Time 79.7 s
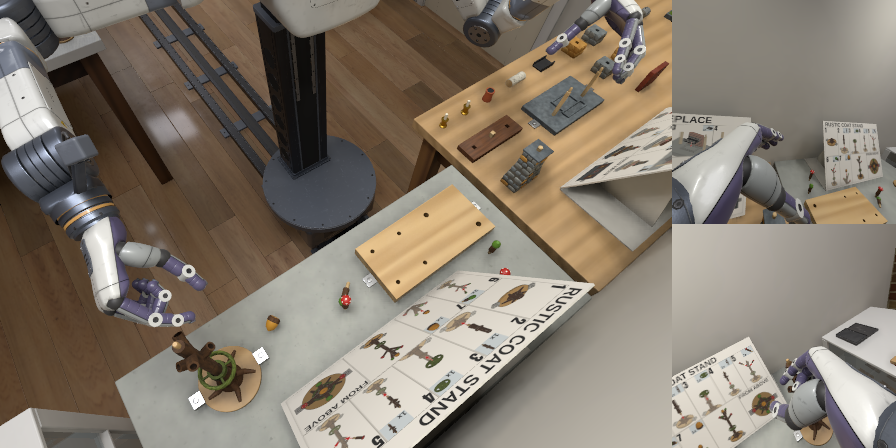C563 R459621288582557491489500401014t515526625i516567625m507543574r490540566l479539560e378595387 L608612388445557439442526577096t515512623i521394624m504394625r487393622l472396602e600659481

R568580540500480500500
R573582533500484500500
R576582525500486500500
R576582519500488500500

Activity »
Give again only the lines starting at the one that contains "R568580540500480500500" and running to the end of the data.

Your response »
R568580540500480500500
R573582533500484500500
R576582525500486500500
R576582519500488500500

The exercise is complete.